Background: Although autism is partially defined by social difficulties, some autistic people communicate more effectively through computers than in-person (Gillespie-Lynch et al., 2014). Consequently, computer-mediated supports for autistic people are proliferating (Fletcher-Watson, 2014). However, evidence that computer-mediated interventions help autistic people develop generalizable social-communicative skills remains limited (Whyte et al., 2015). Participatory research wherein autistic people collaborate in game design/evaluation may ameliorate the disconnect between the potential of computerized interventions and limited benefits documented thus far.

Objectives: By collaborating with speaking autistic people, we are developing a game to help non-speaking autistic people understand complex emotions and collaborate.

Methods: Connecting through Kinect uses animated tutorials rather than words to be accessible regardless of linguistic ability and promotes generalizable social-communicative skills by providing simultaneous opportunities to engage digitally and in-person. Players solve collaborative emotion matching puzzles using Kinect while standing together. Each puzzle depicts the outline of a figure in an emotional context. After constructing the body, players must agree on the correct emotion for the face by selecting from three emotions. This collaborative component was adapted from a task which promoted collaboration among minimally-verbal children (Holt & Yuill, 2014). In earlier iterations of game development (Sturm et al., 2018), autistic college students spearheaded many improvements including: demos, meaningful rewards, improved image quality, and a relatable storyline (an autistic child overcomes bullying through friendship with a friendly dragon; Figures). After qualitative coding revealed that autistic students initially looked at the screen rather than each other, we added a tutorial depicting collaborative play, an associated pause feature to encourage collaboration, and a face tracking component to automatically quantify collaboration. Autistic college students looked at one another more when playing the revised game. However, some played with mentors who prompted collaboration verbally. After incorporating extensive feedback from 10 autistic college students in our mentorship program, we asked 10 autistic adolescents from a technology camp for feedback.
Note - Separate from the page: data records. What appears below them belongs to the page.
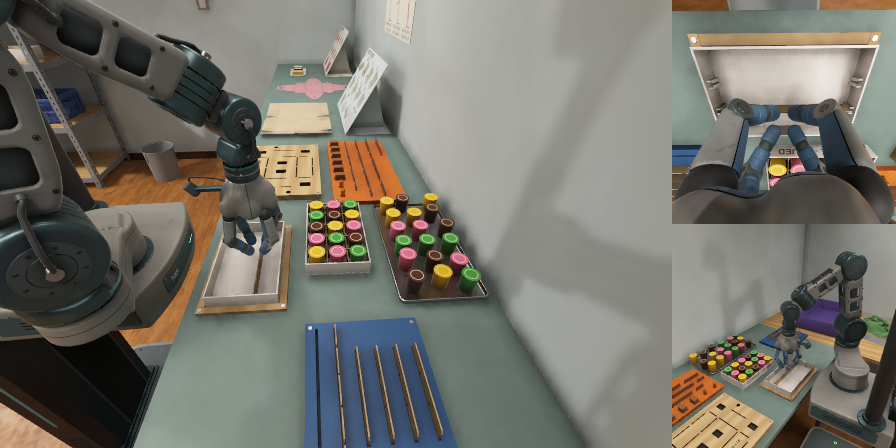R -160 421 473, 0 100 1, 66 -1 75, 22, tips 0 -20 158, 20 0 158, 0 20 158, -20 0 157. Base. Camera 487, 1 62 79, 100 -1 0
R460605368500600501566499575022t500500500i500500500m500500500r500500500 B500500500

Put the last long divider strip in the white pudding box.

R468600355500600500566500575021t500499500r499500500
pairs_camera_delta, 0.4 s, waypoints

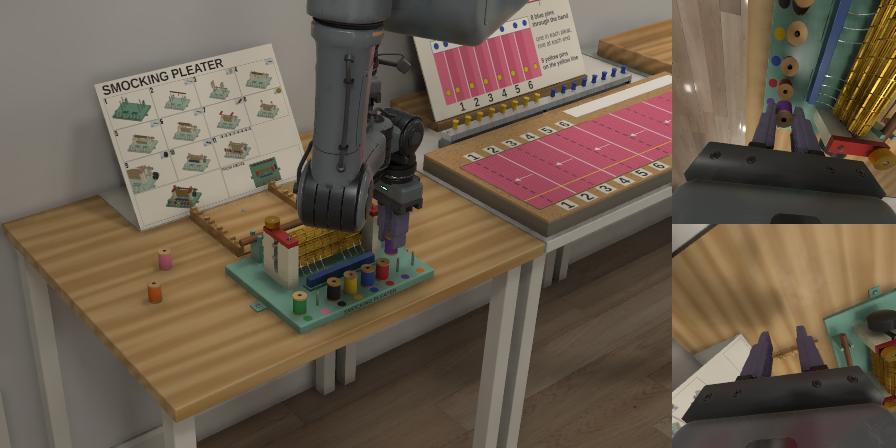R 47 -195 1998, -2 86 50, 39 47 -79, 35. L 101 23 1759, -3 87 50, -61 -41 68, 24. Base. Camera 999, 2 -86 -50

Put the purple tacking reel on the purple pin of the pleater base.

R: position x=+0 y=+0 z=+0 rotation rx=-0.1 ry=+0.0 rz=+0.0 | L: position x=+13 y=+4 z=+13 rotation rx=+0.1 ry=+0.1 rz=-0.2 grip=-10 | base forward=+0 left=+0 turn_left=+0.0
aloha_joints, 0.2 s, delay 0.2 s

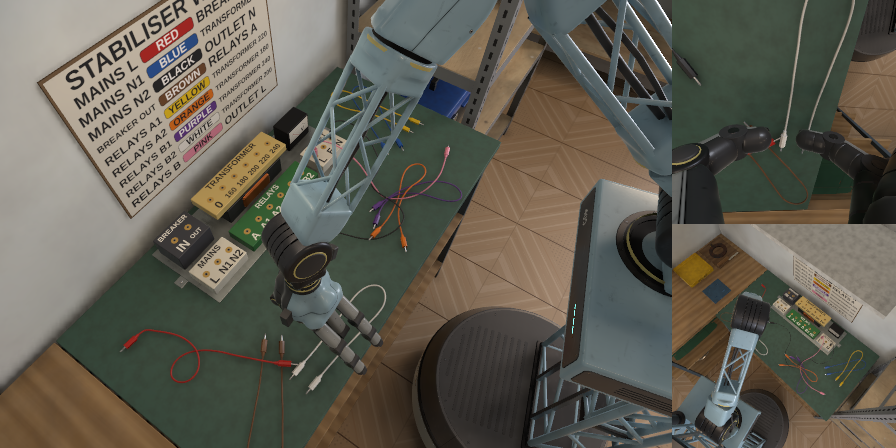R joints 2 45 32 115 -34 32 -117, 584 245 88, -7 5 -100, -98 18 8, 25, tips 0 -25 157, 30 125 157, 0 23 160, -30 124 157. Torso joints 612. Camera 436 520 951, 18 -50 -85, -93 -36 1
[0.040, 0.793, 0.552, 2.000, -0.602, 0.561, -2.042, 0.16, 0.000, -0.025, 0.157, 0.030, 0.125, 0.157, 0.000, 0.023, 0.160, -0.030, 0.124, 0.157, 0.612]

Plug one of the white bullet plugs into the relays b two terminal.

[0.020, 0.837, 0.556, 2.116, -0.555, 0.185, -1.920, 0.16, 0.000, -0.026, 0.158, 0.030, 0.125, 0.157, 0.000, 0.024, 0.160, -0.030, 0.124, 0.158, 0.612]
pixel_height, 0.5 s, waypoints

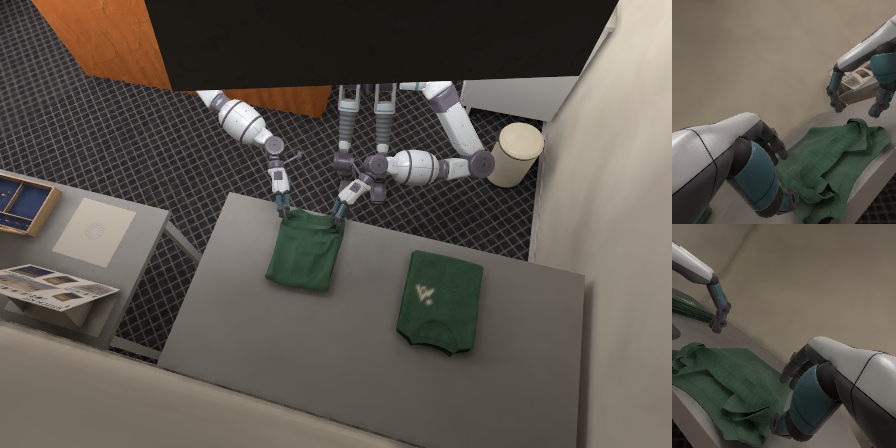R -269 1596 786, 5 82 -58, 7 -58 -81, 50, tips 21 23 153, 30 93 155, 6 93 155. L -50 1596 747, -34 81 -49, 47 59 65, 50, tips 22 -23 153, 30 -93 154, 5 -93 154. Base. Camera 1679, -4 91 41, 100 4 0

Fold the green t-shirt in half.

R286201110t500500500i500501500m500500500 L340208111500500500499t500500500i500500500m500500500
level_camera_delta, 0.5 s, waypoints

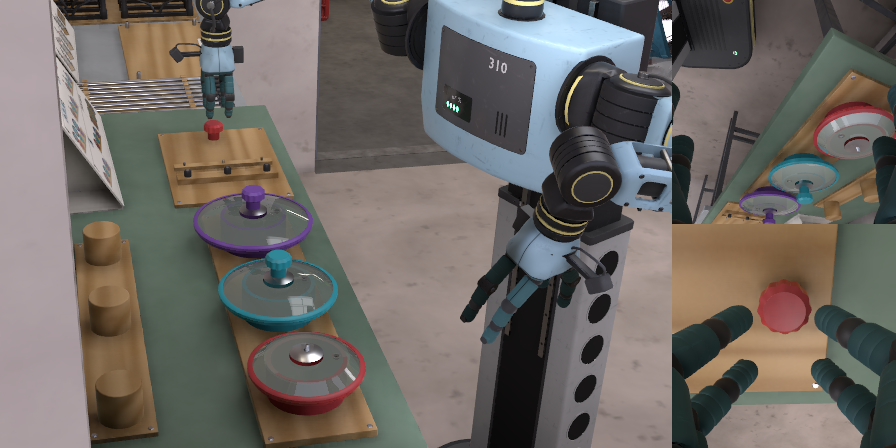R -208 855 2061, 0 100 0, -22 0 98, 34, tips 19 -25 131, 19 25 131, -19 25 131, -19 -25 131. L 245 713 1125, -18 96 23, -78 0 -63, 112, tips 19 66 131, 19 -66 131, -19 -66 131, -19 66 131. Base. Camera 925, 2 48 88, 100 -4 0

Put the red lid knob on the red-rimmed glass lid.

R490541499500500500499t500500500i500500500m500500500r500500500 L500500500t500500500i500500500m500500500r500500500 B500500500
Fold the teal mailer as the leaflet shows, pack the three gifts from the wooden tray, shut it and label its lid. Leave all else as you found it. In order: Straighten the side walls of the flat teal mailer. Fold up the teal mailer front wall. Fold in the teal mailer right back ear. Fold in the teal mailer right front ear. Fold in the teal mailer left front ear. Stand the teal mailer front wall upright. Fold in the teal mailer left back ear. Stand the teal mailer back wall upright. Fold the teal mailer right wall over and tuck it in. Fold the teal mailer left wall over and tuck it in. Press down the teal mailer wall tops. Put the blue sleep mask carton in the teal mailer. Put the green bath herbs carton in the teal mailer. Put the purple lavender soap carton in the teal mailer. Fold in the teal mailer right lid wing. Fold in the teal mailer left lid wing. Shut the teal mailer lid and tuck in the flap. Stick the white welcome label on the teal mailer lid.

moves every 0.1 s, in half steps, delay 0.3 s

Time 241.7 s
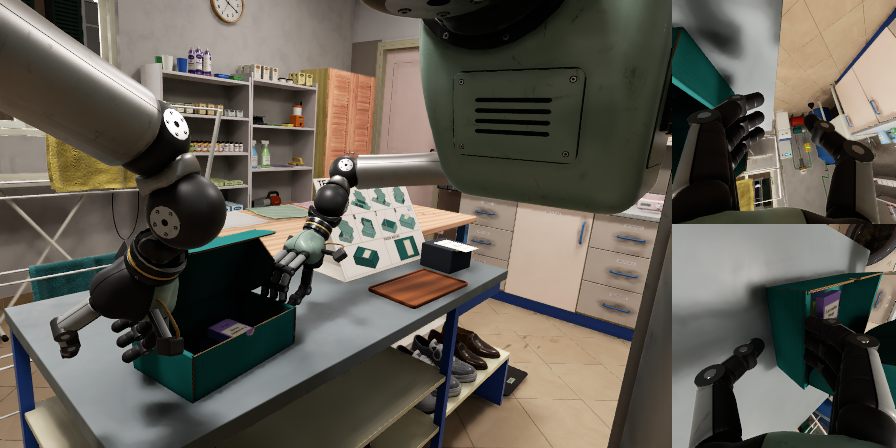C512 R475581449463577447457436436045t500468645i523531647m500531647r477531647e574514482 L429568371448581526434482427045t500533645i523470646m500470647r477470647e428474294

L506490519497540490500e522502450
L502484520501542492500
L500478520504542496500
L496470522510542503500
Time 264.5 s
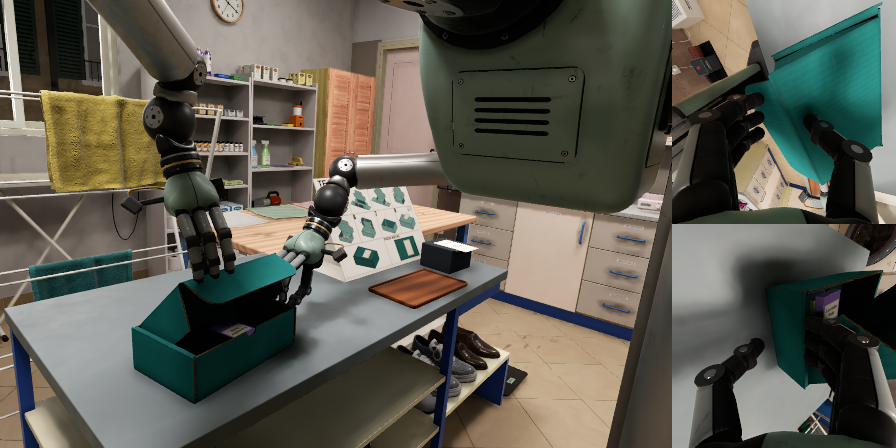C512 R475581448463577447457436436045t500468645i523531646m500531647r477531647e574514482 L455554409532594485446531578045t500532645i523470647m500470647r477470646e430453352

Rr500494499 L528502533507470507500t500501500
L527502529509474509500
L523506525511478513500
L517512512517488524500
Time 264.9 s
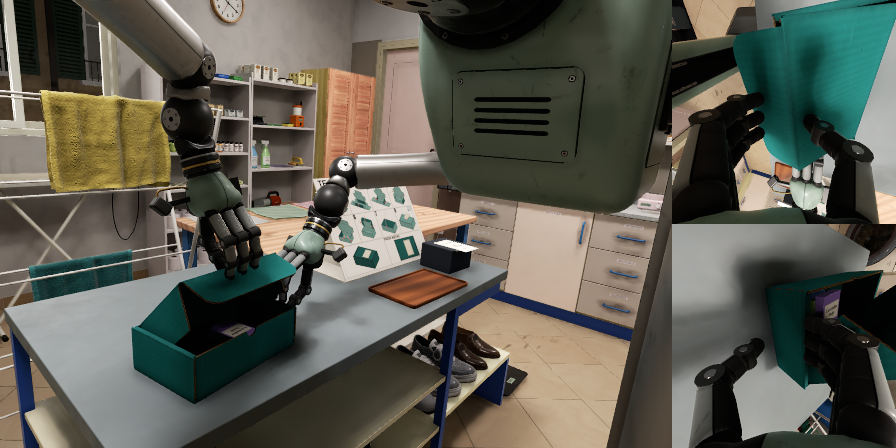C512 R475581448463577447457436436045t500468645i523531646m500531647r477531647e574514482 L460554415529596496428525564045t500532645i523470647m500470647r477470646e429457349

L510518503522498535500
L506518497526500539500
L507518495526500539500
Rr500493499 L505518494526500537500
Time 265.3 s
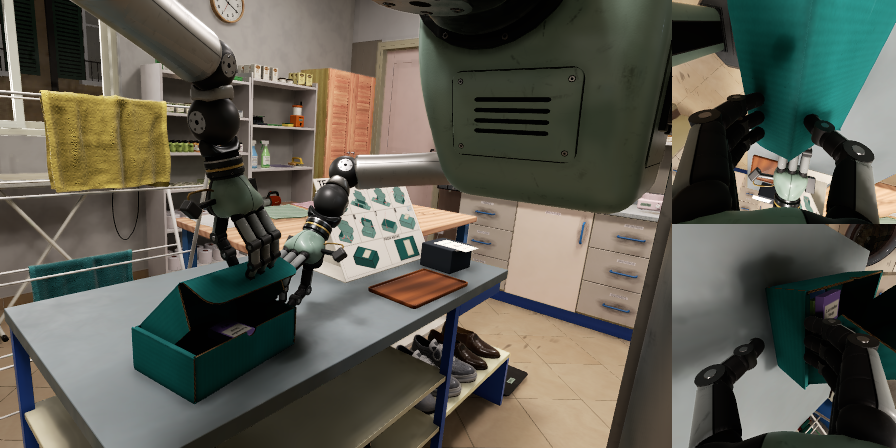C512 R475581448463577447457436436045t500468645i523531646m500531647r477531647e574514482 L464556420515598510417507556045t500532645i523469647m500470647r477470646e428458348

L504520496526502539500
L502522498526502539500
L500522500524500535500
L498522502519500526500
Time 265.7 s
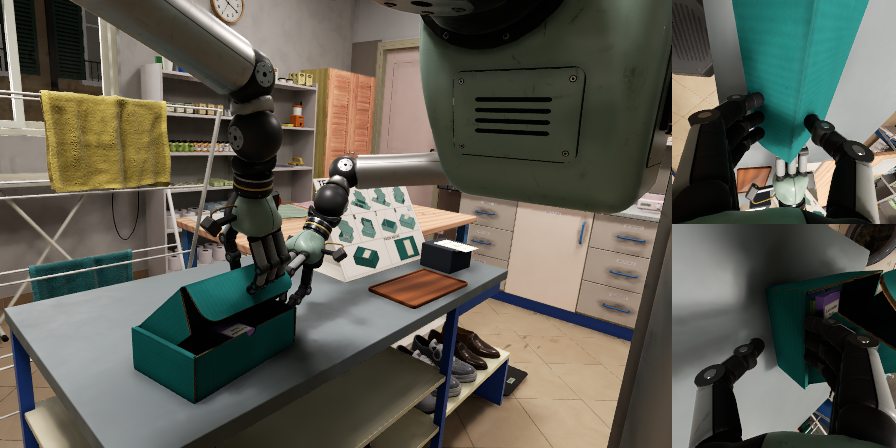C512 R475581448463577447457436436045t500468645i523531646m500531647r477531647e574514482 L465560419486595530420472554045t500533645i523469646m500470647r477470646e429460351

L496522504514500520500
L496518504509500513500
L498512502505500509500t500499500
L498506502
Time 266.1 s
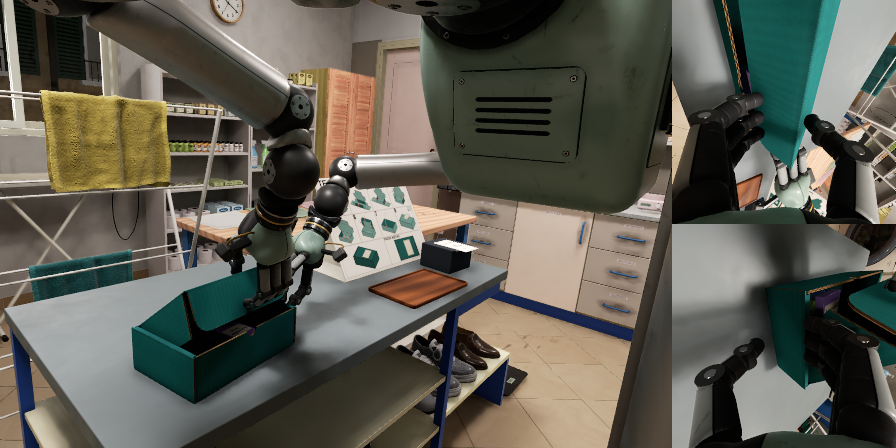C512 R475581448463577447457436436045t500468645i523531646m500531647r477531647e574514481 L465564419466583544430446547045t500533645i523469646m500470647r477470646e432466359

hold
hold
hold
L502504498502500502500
Results: To evaluate if the game is accessible without spoken instructions, autistic adolescents played the revised game with a player who did not prompt interaction. They exhibited pronounced variability in emotion matching (0-16 errors), utterances (1-47) and looking at one another (0-6). They found the game useful/fun but critiqued motion control inefficiencies and found the collaboration animation confusing, indicating that it should be removed. They highlighted the need for tutorials to let players know that there is a “right answer.” Some felt that “errors” were “glitches” and were surprised to realize that the background was relevant. An adolescent with low language skills kept approaching the Kinect asking “Why can’t I help?” Findings indicate that emotion matching/collaboration are desired learning goals while highlighting areas for improvement.

Conclusions: Our autistic collaborators have spearheaded extensive improvements in game design. They remind us to incorporate key design principles that promote generalization but are often lacking in games designed for autistic people. After incorporating feedback, we will evaluate the game with non-speaking children this spring. The process of collaborating with speaking autistic people to develop computer-mediated interventions for non-speaking youth shows promise.